In film, the female gaze is seen from three perspectives: the director, the characters in the film, and the audience. On TikTok, she can be alone even when the cameras are off. With the day-to-day videos and the energy of the protagonists and the rhetoric of “do it for the plot,” we’re eroding the line that separates us as humans from us as commodities.

“People are increasingly using the language of film studies to understand themselves,” said Fisher-Kwan. “Social media has exacerbated the ever-present feeling, especially for women, of having to optimize one’s life for an outside observer and an ever-present consumer in one’s mind. The prevalence of these film studies terms … has to do with the way we package everything for consumption.”
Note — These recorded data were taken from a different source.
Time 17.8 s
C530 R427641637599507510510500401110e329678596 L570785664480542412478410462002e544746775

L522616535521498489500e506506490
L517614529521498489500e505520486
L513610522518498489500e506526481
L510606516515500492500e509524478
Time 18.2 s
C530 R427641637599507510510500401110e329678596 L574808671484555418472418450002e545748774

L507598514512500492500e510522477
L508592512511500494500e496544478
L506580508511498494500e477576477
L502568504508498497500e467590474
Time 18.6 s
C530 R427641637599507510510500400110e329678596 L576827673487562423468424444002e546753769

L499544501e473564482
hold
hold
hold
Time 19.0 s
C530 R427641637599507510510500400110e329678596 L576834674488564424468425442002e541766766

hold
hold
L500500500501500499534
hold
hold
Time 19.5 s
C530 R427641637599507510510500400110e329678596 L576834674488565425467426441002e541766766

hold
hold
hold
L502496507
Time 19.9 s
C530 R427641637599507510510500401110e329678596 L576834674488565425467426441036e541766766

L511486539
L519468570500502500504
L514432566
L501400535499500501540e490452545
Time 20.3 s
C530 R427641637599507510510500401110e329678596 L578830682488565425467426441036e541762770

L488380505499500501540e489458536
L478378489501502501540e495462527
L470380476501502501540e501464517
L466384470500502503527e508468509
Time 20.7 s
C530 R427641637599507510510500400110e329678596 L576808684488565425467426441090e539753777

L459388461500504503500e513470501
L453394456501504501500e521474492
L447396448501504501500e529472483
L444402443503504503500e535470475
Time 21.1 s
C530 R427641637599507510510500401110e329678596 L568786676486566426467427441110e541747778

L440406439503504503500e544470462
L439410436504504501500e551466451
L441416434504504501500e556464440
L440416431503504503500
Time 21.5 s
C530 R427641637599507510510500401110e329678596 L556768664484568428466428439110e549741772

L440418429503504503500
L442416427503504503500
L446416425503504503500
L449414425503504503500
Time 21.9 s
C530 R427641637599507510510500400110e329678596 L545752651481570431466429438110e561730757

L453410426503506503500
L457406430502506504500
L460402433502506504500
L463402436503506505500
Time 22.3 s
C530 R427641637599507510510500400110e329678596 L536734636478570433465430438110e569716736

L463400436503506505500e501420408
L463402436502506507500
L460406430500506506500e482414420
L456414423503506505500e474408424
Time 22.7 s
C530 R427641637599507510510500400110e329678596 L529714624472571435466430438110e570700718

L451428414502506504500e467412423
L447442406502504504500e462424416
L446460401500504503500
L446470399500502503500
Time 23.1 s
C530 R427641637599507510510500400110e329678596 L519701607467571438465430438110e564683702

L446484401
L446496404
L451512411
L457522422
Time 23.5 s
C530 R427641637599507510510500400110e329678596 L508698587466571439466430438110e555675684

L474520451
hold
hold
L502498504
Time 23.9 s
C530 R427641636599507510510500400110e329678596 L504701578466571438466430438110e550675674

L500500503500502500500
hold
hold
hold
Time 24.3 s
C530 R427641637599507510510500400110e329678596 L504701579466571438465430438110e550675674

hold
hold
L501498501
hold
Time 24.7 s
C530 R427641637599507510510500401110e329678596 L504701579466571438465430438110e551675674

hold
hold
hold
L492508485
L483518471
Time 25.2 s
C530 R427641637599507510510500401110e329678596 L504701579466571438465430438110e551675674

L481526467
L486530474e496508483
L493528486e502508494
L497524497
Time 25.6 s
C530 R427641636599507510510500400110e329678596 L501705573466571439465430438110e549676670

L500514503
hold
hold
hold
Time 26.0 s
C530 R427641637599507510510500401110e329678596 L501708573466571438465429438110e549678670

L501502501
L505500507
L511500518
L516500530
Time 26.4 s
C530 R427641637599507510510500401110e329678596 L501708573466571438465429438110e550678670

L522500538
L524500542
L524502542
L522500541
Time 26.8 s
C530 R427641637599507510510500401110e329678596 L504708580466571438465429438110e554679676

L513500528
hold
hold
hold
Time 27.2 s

This is nothing new. Languages ​​are constantly changing online. Academic and jargon appear on social media and are completely abused. The unfortunate reality of destroying the very meaning of a phrase is that it becomes gaudy, overused, and most of all, disgusting. But with this reappropriation, we’re taking a social issue—how women are seen, talked about, and marketed—and turning it into something aesthetic.

aesthetics of self

Not everyone believes Courbet’s paintings are feminist.

“The painting has been highly controversial from its inception, and for nearly a century and a half, the small vulva portrait has been passed from male collector to male collector and placed behind curtains, imitation panels, and hinged landscapes. It was hidden.In order for the Musée d’Orsay to copy the painting, wrote in an essay on daily art magazine(opens in new window)“Contemporary art critics have often denounced L’Origine du monde as a symbol of the exploitative male gaze that pervades art history. , what happens to the viewer himself?”

We can debate whether this painting depicts a woman through a man’s gaze, through a woman’s gaze, or neither, simply because it is art.

The problem with discussing yourself as if it were art is that it can be discussed and torn apart as if humanity were not at stake. We’ve been conditioned to believe that our online aesthetic is unique to us humans. The gaze we see is ours.